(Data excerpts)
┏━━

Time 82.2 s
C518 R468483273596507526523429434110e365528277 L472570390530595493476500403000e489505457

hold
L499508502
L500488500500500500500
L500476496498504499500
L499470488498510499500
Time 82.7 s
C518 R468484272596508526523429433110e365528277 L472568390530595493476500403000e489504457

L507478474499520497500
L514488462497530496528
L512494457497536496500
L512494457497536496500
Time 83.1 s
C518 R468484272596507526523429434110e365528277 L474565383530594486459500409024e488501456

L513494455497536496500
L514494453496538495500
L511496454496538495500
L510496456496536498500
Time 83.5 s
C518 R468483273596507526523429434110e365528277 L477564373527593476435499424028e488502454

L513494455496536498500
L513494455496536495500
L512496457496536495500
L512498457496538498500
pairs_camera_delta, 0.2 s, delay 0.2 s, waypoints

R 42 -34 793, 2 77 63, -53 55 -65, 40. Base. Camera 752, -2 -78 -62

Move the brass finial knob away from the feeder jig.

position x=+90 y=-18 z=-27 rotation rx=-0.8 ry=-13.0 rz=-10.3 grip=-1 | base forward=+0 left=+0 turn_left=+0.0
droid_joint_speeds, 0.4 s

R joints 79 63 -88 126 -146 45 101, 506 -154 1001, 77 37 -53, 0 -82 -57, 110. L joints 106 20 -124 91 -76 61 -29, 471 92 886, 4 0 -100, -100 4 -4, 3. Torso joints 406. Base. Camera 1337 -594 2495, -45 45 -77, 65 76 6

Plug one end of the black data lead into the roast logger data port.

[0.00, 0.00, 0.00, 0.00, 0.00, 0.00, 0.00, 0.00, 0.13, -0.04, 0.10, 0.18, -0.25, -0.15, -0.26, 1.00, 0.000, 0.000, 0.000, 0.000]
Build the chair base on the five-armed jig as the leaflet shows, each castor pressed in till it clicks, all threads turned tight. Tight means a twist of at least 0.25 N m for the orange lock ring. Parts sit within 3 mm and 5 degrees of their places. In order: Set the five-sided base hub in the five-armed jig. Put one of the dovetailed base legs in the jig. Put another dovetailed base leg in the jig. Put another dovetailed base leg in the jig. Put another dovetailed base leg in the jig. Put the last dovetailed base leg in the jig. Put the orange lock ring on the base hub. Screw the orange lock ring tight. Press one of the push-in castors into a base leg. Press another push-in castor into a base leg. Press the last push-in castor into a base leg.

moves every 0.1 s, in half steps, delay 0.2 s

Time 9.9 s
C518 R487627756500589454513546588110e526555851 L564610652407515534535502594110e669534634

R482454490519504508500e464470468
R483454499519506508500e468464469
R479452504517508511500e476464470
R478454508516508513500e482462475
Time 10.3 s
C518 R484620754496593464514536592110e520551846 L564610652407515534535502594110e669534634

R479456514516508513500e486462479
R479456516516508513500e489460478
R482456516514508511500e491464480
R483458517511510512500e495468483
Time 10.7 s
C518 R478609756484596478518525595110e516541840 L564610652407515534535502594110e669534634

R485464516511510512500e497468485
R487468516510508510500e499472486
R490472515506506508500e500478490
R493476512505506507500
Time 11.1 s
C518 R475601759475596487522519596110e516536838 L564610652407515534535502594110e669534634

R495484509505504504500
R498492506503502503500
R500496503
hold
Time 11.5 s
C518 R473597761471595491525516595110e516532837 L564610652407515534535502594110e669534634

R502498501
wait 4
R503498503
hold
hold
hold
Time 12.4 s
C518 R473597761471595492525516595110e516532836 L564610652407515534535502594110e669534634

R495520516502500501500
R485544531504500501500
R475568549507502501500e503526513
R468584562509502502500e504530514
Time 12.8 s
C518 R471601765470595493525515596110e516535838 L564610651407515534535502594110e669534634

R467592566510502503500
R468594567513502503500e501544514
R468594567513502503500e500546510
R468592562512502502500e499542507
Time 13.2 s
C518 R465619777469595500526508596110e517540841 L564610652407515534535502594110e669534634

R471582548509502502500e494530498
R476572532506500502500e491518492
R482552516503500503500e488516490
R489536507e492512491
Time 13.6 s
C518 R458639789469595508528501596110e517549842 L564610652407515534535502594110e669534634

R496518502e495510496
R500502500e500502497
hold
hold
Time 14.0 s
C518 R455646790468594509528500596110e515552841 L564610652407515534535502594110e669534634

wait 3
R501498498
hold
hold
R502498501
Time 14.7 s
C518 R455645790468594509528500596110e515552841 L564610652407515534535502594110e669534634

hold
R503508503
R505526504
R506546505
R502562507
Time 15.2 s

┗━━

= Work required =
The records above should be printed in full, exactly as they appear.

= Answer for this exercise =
Time 82.2 s
C518 R468483273596507526523429434110e365528277 L472570390530595493476500403000e489505457

hold
L499508502
L500488500500500500500
L500476496498504499500
L499470488498510499500
Time 82.7 s
C518 R468484272596508526523429433110e365528277 L472568390530595493476500403000e489504457

L507478474499520497500
L514488462497530496528
L512494457497536496500
L512494457497536496500
Time 83.1 s
C518 R468484272596507526523429434110e365528277 L474565383530594486459500409024e488501456

L513494455497536496500
L514494453496538495500
L511496454496538495500
L510496456496536498500
Time 83.5 s
C518 R468483273596507526523429434110e365528277 L477564373527593476435499424028e488502454

L513494455496536498500
L513494455496536495500
L512496457496536495500
L512498457496538498500
pairs_camera_delta, 0.2 s, delay 0.2 s, waypoints

R 42 -34 793, 2 77 63, -53 55 -65, 40. Base. Camera 752, -2 -78 -62

Move the brass finial knob away from the feeder jig.

position x=+90 y=-18 z=-27 rotation rx=-0.8 ry=-13.0 rz=-10.3 grip=-1 | base forward=+0 left=+0 turn_left=+0.0
droid_joint_speeds, 0.4 s

R joints 79 63 -88 126 -146 45 101, 506 -154 1001, 77 37 -53, 0 -82 -57, 110. L joints 106 20 -124 91 -76 61 -29, 471 92 886, 4 0 -100, -100 4 -4, 3. Torso joints 406. Base. Camera 1337 -594 2495, -45 45 -77, 65 76 6

Plug one end of the black data lead into the roast logger data port.

[0.00, 0.00, 0.00, 0.00, 0.00, 0.00, 0.00, 0.00, 0.13, -0.04, 0.10, 0.18, -0.25, -0.15, -0.26, 1.00, 0.000, 0.000, 0.000, 0.000]
Build the chair base on the five-armed jig as the leaflet shows, each castor pressed in till it clicks, all threads turned tight. Tight means a twist of at least 0.25 N m for the orange lock ring. Parts sit within 3 mm and 5 degrees of their places. In order: Set the five-sided base hub in the five-armed jig. Put one of the dovetailed base legs in the jig. Put another dovetailed base leg in the jig. Put another dovetailed base leg in the jig. Put another dovetailed base leg in the jig. Put the last dovetailed base leg in the jig. Put the orange lock ring on the base hub. Screw the orange lock ring tight. Press one of the push-in castors into a base leg. Press another push-in castor into a base leg. Press the last push-in castor into a base leg.

moves every 0.1 s, in half steps, delay 0.2 s

Time 9.9 s
C518 R487627756500589454513546588110e526555851 L564610652407515534535502594110e669534634

R482454490519504508500e464470468
R483454499519506508500e468464469
R479452504517508511500e476464470
R478454508516508513500e482462475
Time 10.3 s
C518 R484620754496593464514536592110e520551846 L564610652407515534535502594110e669534634

R479456514516508513500e486462479
R479456516516508513500e489460478
R482456516514508511500e491464480
R483458517511510512500e495468483
Time 10.7 s
C518 R478609756484596478518525595110e516541840 L564610652407515534535502594110e669534634

R485464516511510512500e497468485
R487468516510508510500e499472486
R490472515506506508500e500478490
R493476512505506507500
Time 11.1 s
C518 R475601759475596487522519596110e516536838 L564610652407515534535502594110e669534634

R495484509505504504500
R498492506503502503500
R500496503
hold
Time 11.5 s
C518 R473597761471595491525516595110e516532837 L564610652407515534535502594110e669534634

R502498501
wait 4
R503498503
hold
hold
hold
Time 12.4 s
C518 R473597761471595492525516595110e516532836 L564610652407515534535502594110e669534634

R495520516502500501500
R485544531504500501500
R475568549507502501500e503526513
R468584562509502502500e504530514
Time 12.8 s
C518 R471601765470595493525515596110e516535838 L564610651407515534535502594110e669534634

R467592566510502503500
R468594567513502503500e501544514
R468594567513502503500e500546510
R468592562512502502500e499542507
Time 13.2 s
C518 R465619777469595500526508596110e517540841 L564610652407515534535502594110e669534634

R471582548509502502500e494530498
R476572532506500502500e491518492
R482552516503500503500e488516490
R489536507e492512491
Time 13.6 s
C518 R458639789469595508528501596110e517549842 L564610652407515534535502594110e669534634

R496518502e495510496
R500502500e500502497
hold
hold
Time 14.0 s
C518 R455646790468594509528500596110e515552841 L564610652407515534535502594110e669534634

wait 3
R501498498
hold
hold
R502498501
Time 14.7 s
C518 R455645790468594509528500596110e515552841 L564610652407515534535502594110e669534634

hold
R503508503
R505526504
R506546505
R502562507
Time 15.2 s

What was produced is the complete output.